IronWilliamCash writes "I currently work for a small software development company and for many years we have been using internally built tools for all our software specifications, bugs, change requests and the like. Traceability is a big issue as we are CMMI level 2, and thus our internal processes need to be clear and everything must be documented. We are currently looking into getting a unified solution for this, and after quite a bit of Googling, there are quite a few different options (Contour, Kovair, MKS, Doors, CaliberFM, Accept360, etc.). I was wondering: what do other Slashdotters use in their everyday life? Does it fulfill your needs? And what is the most important part in a specification management tool?"

10 of 200 comments (clear)

  1. My sympathy for you by Dolphinzilla · · Score: 5, Insightful

    If there is one thing that can suck the fun out of software development and engineering its requirements traceability tools - My company is CMMI level 5 and we use Doors, Rational ClearQuest and ClearCase, Teamcenter and others.
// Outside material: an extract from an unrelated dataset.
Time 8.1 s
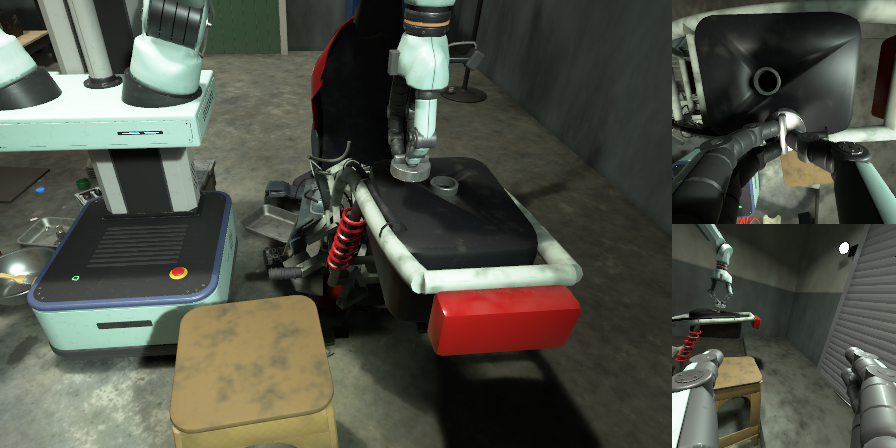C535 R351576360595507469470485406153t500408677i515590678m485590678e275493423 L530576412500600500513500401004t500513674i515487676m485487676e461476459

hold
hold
As much as I hate them they have their place and on rare occasions are even useful. My best advise would be to find an integrated suite and avoid having a big hodgepodge of different crap that has to be glued together with third party applications.
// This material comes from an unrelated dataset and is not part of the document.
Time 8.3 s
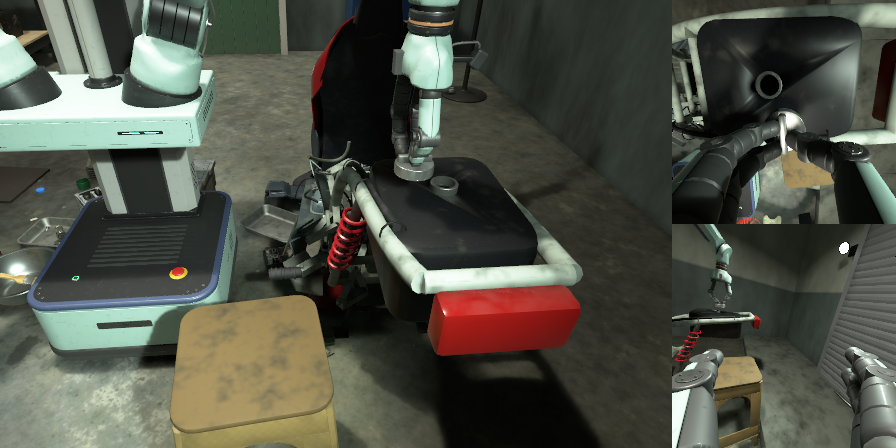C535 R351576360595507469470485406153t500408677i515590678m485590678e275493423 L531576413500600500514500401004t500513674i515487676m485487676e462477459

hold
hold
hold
    1. Re:My sympathy for you by Nerdfest · · Score: 4, Insightful

      Traceability=Butt covering over efficiency.

      Not always true of course, but there's a strong correlation.
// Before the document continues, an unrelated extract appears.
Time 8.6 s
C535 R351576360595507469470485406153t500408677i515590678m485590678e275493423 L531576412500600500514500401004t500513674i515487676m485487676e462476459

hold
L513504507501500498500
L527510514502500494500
  2. Word to the wise by Rogerborg · · Score: 4, Insightful

    Do the absolute minimum amount of work that it takes to fake your way through your audits. Process People are a cost to your business, not an asset. If you invest time in processes, then you are not producing anything that your customers want to pay for - all CMMI/ISO compliance is about their Process People ticking the boxes that say your Process People have ticked their boxes.

    --
    If you were blocking sigs, you wouldn't have to read this.
    1. Re:Word to the wise by Anonymous Coward · · Score: 3, Insightful

      Wow... That is a rather ignorant and dangerous piece of advice you just gave. While I understand that writing software requirements and specifications isn't exactly a sexy job, and "process people" tend to create more work than they appear to be worth, they are some of the most important people in the software development process. Sure, if you're creating a new web-app designed to be used by 10 customers internal to your company, you can probably bang out the code without writing a spec, then backfill and BS your way through the documentation and testing.

      If, on the other hand, you are writing large-scale software that will be used by thousands or millions of users on a variety of platforms, with a variety of hardware, and a variety of user expertise you would likely be complaining about all these "new requirements" that keep creeping up late in the game. These are the very same requirements that should have been caught in the spec sheet by those people who are a "cost to your business". Worse yet, let's say instead of writing a PC app, you are writing software that directly impacts the safety of operators or other people (nuclear reactor, thermostat, aerospace, automotive, medical equipment, etc, etc, etc). It is unlikely that while "faking your way through your audits" you are going to catch those little bugs that cost people their lives. If you don't want to believe me, look up Therac-25, the USS Thresher, Black Monday, various Airbus crashes, and any of the dozens of other incidents that are a direct result of the sort of mentality you are promoting here.

      The next time you recommend someone just "do the minimum amount ... to fake your way through your audits" think of how comfortable you would be with the guy who developed your cruise control system thinking that way, or maybe the guy designing the chemical processing plant a few blocks away, or maybe designing your neighborhood water treatment facility.

    2. Re:Word to the wise by BlackSabbath · · Score: 3, Insightful

      I thought twice about replying to this but I can't help myself so hear goes nothing...

      1. Your (presumably bad) experience with "process people" may not be everyone's experience.

      2. Slavish adherence to anything (incl. processes) MAY be ill advised at times. Typically, standards and/or processes are instituted for a good reason. This does not remove the need to consider whether they are appropriate in all cases. Process does not remove the need to think.

      3. Capturing requirements is pretty useful and having a repeatable, reproducible way of doing this is also useful. Need to take over some other person's 3 year old steaming pile of spaghetti? Requirements are a good start. Need to replace a home-grown system with a market solution? Requirements are pretty useful in negotiating a contract with the vendor (unless you don't mind the vendor nailing your balls to their invoice because you couldn't actually tell them what you needed their software to do).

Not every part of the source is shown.